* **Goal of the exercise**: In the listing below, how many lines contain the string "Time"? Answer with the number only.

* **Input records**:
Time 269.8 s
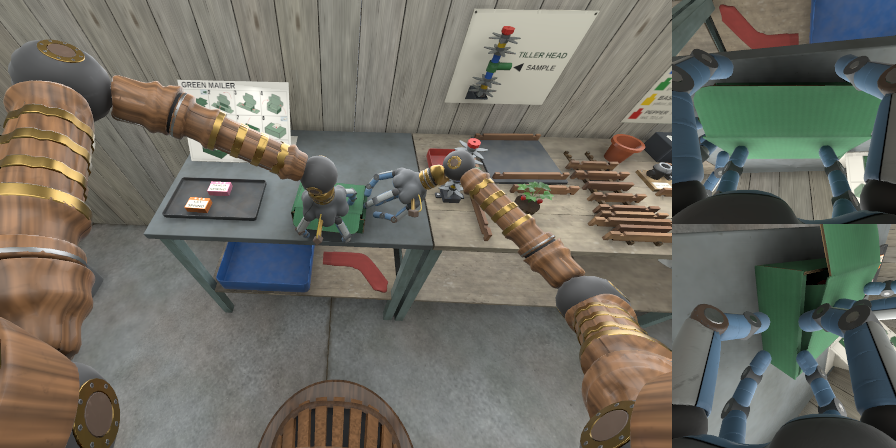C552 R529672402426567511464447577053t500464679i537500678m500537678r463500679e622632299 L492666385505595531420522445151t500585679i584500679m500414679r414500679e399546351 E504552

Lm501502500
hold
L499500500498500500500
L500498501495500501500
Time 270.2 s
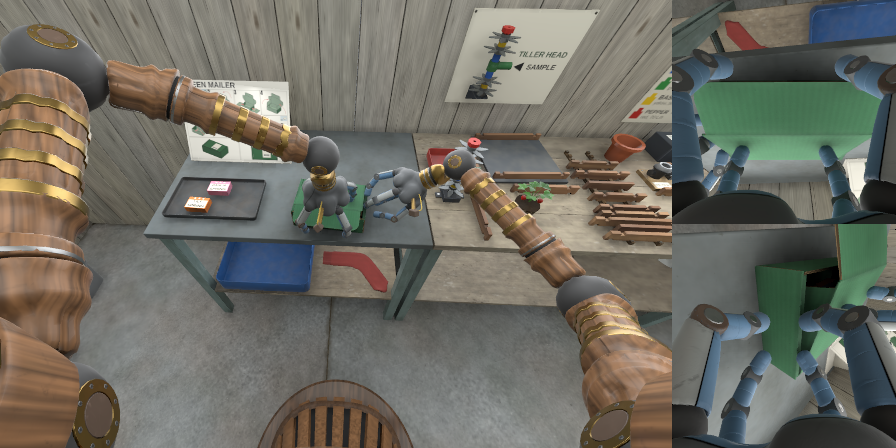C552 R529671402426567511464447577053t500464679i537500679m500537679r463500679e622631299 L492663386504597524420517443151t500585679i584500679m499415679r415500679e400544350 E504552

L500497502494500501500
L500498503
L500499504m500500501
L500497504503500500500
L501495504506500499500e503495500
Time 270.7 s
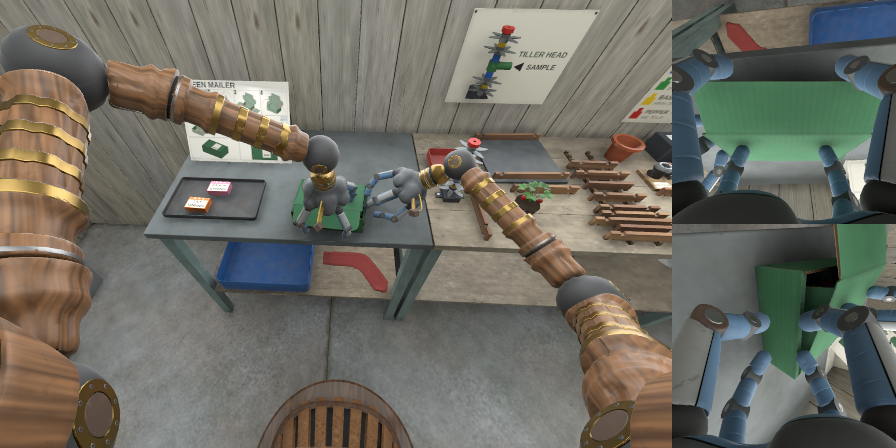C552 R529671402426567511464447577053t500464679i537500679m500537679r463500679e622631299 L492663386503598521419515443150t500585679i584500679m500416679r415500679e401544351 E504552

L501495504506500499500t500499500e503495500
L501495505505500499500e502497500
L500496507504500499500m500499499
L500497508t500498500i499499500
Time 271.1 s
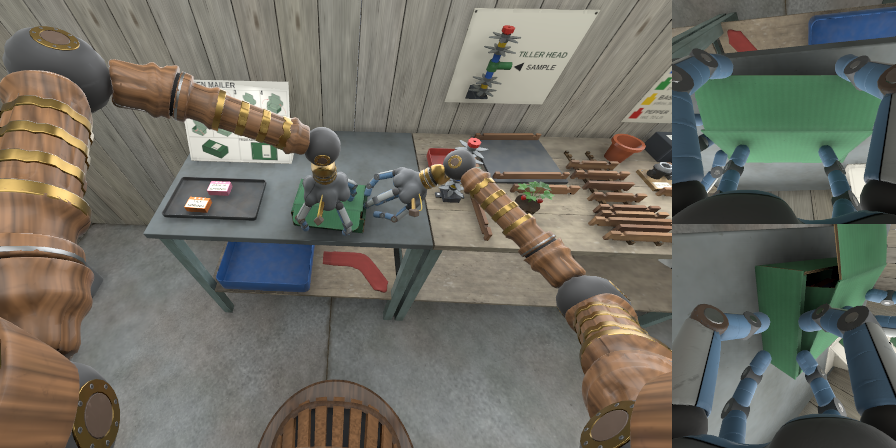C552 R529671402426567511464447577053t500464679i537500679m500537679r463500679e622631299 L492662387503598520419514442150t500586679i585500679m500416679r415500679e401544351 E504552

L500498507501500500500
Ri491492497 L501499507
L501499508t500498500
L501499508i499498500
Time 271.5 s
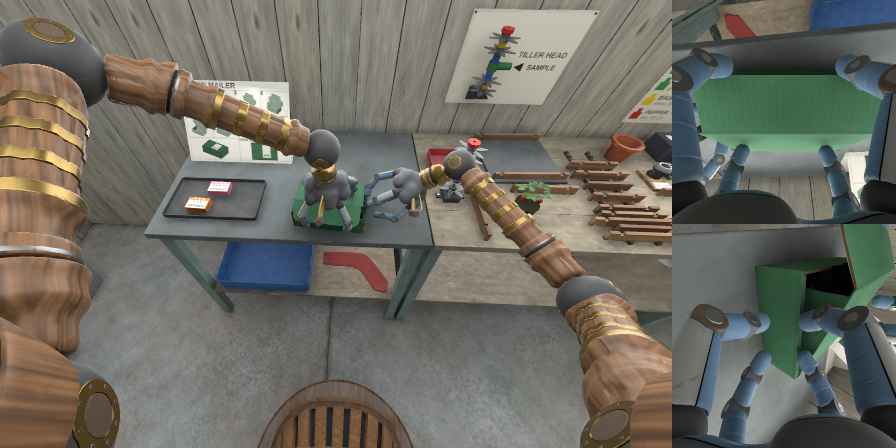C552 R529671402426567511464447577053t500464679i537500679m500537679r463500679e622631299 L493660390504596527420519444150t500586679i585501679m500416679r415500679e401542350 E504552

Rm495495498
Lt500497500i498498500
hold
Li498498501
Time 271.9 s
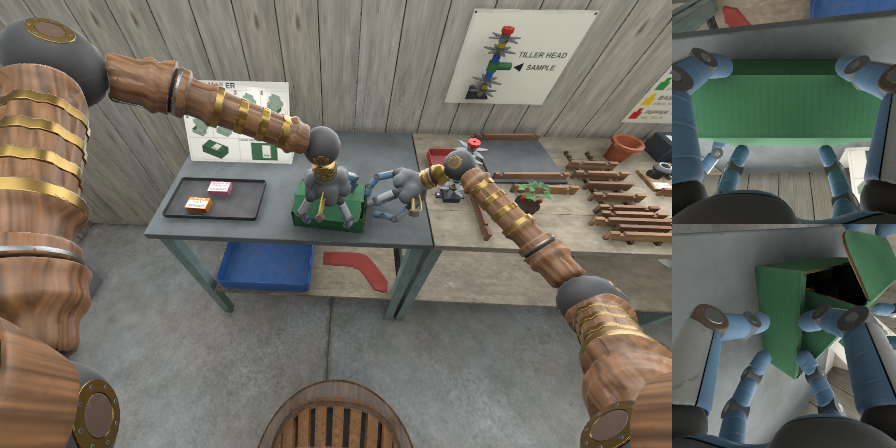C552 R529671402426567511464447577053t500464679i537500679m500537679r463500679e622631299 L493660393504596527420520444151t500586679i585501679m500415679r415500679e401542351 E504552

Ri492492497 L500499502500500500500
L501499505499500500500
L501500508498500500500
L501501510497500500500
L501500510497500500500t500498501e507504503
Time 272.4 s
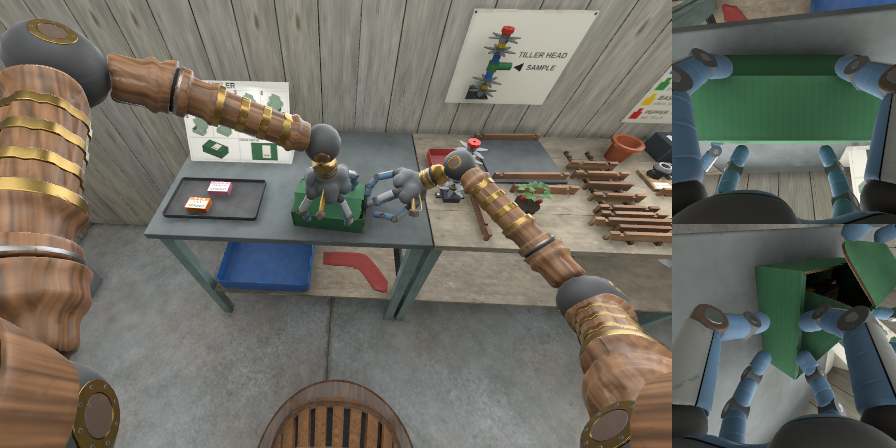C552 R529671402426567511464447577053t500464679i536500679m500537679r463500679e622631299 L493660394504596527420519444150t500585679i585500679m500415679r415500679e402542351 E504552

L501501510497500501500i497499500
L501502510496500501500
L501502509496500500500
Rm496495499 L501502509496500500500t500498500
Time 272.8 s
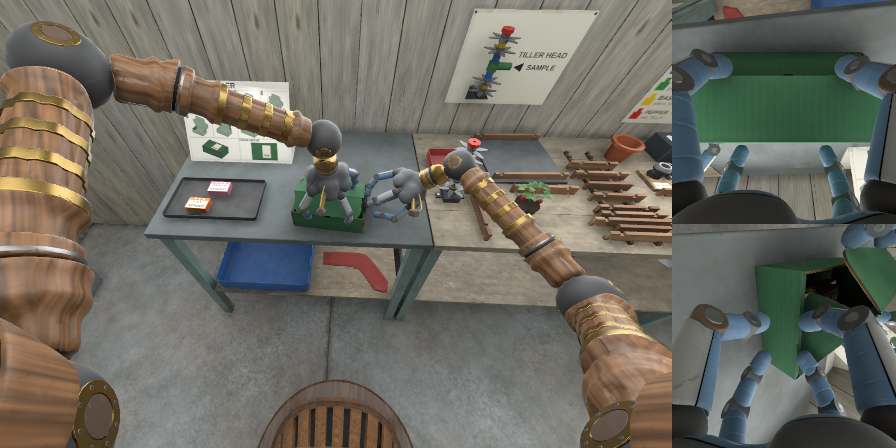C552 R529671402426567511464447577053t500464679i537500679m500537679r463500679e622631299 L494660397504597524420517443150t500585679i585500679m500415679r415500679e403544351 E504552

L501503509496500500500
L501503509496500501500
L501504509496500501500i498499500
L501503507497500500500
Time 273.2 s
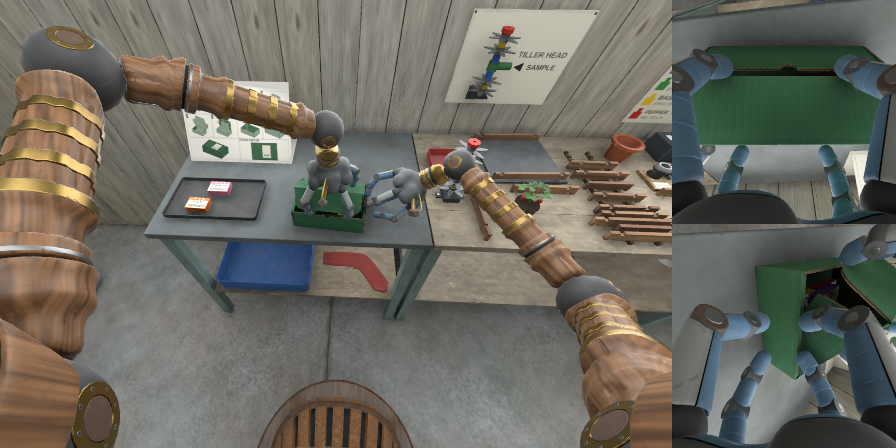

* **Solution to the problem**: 9